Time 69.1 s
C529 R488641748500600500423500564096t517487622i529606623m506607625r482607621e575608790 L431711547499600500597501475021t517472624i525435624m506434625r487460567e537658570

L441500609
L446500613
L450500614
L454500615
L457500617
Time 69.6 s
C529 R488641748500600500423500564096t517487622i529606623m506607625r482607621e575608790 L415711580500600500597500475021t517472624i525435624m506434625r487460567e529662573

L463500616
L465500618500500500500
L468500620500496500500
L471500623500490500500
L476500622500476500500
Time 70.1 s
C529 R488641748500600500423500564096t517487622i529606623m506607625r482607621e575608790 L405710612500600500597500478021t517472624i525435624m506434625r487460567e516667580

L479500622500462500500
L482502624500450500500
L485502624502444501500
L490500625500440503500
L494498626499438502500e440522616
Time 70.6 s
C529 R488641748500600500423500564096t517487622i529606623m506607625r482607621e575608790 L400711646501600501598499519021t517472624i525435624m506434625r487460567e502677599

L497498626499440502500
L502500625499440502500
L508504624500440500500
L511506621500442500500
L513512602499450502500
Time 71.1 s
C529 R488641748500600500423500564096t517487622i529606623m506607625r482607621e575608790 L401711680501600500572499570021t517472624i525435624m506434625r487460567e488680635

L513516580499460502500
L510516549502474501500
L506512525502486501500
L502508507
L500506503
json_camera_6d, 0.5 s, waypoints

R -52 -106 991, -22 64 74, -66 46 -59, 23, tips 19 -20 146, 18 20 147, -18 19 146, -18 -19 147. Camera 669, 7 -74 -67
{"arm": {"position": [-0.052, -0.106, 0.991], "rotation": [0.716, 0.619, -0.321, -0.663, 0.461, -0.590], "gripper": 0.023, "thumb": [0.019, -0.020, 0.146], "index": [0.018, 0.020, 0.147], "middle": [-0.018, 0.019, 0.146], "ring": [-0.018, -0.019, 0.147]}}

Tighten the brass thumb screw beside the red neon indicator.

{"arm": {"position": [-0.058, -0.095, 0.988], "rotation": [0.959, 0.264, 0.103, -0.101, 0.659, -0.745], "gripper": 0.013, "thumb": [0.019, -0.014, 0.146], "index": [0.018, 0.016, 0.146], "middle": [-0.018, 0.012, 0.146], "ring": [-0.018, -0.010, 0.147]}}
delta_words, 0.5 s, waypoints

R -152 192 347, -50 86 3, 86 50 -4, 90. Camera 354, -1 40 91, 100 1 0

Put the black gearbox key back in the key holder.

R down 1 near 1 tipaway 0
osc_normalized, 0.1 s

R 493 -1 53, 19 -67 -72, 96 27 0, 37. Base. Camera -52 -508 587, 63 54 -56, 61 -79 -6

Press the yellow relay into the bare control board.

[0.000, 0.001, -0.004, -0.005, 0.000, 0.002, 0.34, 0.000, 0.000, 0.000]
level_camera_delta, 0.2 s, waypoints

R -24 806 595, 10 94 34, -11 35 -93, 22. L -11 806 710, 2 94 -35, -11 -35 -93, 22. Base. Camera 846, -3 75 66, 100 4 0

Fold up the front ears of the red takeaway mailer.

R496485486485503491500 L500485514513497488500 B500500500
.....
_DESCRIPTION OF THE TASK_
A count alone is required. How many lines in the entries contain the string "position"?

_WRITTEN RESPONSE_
2